Previous works on automatic acquisition of training sets can be divided in two types. One of which focused on augmenting a small number of labeled training documents with a large pool of unlabeled documents. The key idea from these works is to train an initial classifier to label the unlabeled documents and uses the newly-labeled data to retrain the classifier iteratively. Although classifying unlabeled data is efficient, human effort is still involved in the beginning of the training process.
The other type of work focused on collecting training data from the Web. As more data is being put on the Web every day, there is a great potential to exploit the Web and devise algorithms that automatically fetch effective training data for diverse topics. A major challenge for Web-based methods is the way to locate quality training data by sending effective queries, e.g., class names, to search engines. This type of works can be found in (Huang, Chuang, & Chien, 2004; Huang, Lin, & Chien, 2005; Hung & Chien, 2004, 2007), which present an approach that assumes the search results initially returned from a class name are relevant to the class.
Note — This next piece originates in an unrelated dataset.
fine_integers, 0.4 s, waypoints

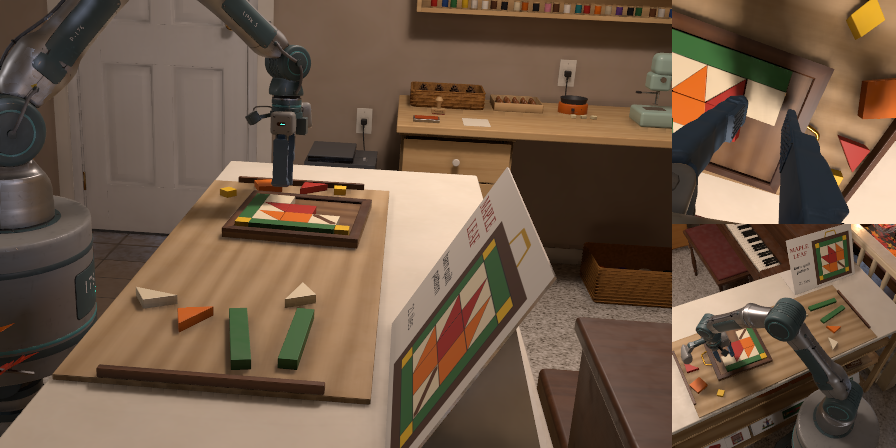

Then the search results are treated as auto-labeled and additional associated terms with the class names are extracted from the labeled data. By sending the class names together with the associated terms, appropriate training documents can be retrieved automatically. Although generating queries is more convenient than manually collecting training data, the quality of the initial search results may not always be good especially when the given classes have multiple concepts. For example, the concepts of class “Apple” include company and fruit. Such a problem can be observed widely in various applications.
The goal of this paper is, given a set of concept classes, to automatically acquire training corpus based merely on the names of the given classes. Similar to our previous attempts, we employ a technique to produce keywords by expanding the concepts encompassed in the class names, query the search engines, and use the returned snippets as training instances in the subsequent classification tasks. Two issues may arise with this technique. First, the given class names are usually very short and ambiguous, making search results less relevant to the classes. Secondly, the expanded keywords generated from different classes may be very close to each other so that the corresponding search-result snippets have little discrimination power to distinguish one class from the others.
We present two concept expansion methods to deal with these problems, respectively. The first method, expansion by common concepts, aims at alleviating the problem of ambiguous class names. The method utilizes the relations among the classes to discover their common concepts. For example, “company” could be one of the common concepts of classes “Apple” and “Microsoft”. Combined with the common concepts, relevant training documents to the given classes can be retrieved. The second method, expansion by discriminative concepts, aims at finding discriminative concepts among the given classes. For example, “iPod” could be one of the unique concepts of class “Apple”. Combined with the discriminative concepts, effective training documents that distinguish one class from another can be retrieved.